A verdade das massas
Foi em um outono de 2016, na tribuna da Câmara dos Deputados, que Jair Bolsonaro repetiu um de seus versículos preferidos: “E conhecereis a verdade, e a verdade vos libertará”. A frase, de forte apelo religioso, seria repetida por anos, ganhando contornos de slogan. Mas que verdade é essa? E, mais ainda: quem foi liberto?
O que se viu a partir dali foi a ascensão de um fenômeno político e social que passou a ser chamado de bolsonarismo. Embora pareça recente, esse movimento ecoa velhos fantasmas da história brasileira. Lembra o integralismo da década de 1930, com seus camisas-verdes, ultranacionalismo e retórica anticomunista. A novidade, se existe, está na roupagem digital e no uso sistemático de afetos como medo, ressentimento e ódio — poderosas ferramentas de manipulação das massas.
Sigmund Freud, ao analisar a psicologia coletiva, já advertia: “As massas nunca tiveram sede de verdade. Requerem ilusões, às quais não podem renunciar. Nelas o irreal tem primazia sobre o real, o que não é verdadeiro as influencia quase tão fortemente quanto o verdadeiro”.

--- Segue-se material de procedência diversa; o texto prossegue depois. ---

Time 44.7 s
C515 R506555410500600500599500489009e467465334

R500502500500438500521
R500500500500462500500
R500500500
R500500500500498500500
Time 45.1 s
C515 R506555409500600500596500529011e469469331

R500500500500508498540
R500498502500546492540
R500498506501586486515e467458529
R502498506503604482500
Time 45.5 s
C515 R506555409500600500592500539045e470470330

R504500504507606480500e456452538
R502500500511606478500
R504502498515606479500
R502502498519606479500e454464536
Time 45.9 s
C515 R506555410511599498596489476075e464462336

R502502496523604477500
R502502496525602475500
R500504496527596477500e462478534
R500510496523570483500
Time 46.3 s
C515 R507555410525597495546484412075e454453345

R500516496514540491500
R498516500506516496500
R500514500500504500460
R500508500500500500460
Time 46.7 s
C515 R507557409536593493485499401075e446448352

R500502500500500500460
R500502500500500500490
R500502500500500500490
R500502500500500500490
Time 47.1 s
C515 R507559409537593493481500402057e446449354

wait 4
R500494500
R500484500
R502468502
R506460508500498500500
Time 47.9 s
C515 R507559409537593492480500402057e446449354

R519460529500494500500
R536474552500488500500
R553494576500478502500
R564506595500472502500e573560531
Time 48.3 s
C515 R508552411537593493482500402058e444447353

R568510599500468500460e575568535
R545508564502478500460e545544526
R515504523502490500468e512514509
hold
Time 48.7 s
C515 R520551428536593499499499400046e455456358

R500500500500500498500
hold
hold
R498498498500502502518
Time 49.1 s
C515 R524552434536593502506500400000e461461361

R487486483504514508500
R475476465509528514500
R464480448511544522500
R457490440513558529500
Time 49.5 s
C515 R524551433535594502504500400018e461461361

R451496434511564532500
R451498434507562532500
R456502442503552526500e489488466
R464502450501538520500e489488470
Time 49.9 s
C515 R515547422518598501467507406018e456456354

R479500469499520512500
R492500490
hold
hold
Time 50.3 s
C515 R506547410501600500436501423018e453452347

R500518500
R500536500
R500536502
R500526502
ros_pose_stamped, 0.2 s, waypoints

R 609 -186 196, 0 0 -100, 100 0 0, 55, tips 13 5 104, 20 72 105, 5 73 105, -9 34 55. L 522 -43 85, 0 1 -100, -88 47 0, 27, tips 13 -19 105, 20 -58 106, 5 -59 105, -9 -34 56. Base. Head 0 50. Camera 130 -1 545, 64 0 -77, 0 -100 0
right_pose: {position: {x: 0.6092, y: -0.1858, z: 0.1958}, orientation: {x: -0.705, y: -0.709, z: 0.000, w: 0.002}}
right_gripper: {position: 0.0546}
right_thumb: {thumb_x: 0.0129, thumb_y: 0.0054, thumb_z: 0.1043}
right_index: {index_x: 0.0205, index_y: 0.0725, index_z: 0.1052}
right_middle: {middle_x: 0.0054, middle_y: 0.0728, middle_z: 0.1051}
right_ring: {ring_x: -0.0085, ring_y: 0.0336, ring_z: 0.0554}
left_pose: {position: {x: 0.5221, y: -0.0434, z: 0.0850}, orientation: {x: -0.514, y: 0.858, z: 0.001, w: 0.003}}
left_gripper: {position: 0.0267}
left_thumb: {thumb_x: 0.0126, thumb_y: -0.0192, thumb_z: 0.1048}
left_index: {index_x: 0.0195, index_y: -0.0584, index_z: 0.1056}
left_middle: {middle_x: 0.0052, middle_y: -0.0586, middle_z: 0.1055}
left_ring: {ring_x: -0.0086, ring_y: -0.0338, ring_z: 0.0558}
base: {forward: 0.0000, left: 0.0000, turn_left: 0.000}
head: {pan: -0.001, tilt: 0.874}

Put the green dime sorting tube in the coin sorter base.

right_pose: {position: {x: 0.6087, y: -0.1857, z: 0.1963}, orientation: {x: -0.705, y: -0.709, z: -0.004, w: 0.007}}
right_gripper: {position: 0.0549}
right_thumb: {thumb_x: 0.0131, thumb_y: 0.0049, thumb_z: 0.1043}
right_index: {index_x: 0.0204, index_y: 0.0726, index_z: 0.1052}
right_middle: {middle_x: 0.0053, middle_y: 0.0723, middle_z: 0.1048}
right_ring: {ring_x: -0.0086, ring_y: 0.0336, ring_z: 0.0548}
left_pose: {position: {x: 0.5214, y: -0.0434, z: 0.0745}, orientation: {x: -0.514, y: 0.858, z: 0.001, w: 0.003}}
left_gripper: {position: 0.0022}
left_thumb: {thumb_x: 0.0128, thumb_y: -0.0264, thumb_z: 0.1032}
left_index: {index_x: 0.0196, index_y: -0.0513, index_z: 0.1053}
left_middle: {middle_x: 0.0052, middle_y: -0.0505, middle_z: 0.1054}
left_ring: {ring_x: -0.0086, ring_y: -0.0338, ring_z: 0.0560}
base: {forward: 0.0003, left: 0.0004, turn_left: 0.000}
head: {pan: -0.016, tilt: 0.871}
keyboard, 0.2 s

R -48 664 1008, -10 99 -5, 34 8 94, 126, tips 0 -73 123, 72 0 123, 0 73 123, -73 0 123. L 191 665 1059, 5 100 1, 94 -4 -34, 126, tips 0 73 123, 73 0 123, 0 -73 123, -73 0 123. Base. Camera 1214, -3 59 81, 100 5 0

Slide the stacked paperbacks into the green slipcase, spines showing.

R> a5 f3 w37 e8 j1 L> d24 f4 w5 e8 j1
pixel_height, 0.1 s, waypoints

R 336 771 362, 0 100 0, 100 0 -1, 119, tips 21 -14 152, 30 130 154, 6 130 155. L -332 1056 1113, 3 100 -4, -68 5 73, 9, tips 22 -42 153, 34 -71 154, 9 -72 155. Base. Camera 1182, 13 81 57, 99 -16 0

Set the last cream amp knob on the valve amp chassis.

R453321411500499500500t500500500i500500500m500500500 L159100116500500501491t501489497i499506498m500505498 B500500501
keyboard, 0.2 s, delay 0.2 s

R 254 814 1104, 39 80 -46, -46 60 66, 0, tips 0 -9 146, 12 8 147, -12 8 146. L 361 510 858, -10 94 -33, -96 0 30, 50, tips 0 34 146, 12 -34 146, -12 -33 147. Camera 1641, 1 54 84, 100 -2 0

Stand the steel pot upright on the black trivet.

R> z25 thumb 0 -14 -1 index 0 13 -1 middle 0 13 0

No bolsonarismo, o irreal muitas vezes se sobrepõe ao factual, e o mito do líder se sustenta mais pela fé do que pela razão. Não por acaso, ideias religiosas e a mitificação do chefe político ocupam lugar central no imaginário de seus seguidores.
A obra “O bolsonarismo e a repetição do mesmo: atualizações de um fascismo em verde e amarelo”, do psicanalista e jurista Domingos Barroso da Costa, oferece uma chave de leitura importante para esse cenário. Ao abordar o fenômeno sob uma lente psicanalítica, o autor identifica nas estruturas de nossa sociabilidade — marcadas pelo autoritarismo e pela herança escravocrata — os alicerces de um movimento que não apenas dividiu o país, mas quase nos impôs um novo golpe.
Lançado em Porto Alegre, o livro é leitura essencial para quem busca entender os impasses da política brasileira contemporânea — e a complexa verdade que, ao invés de libertar, tantas vezes serve para aprisionar.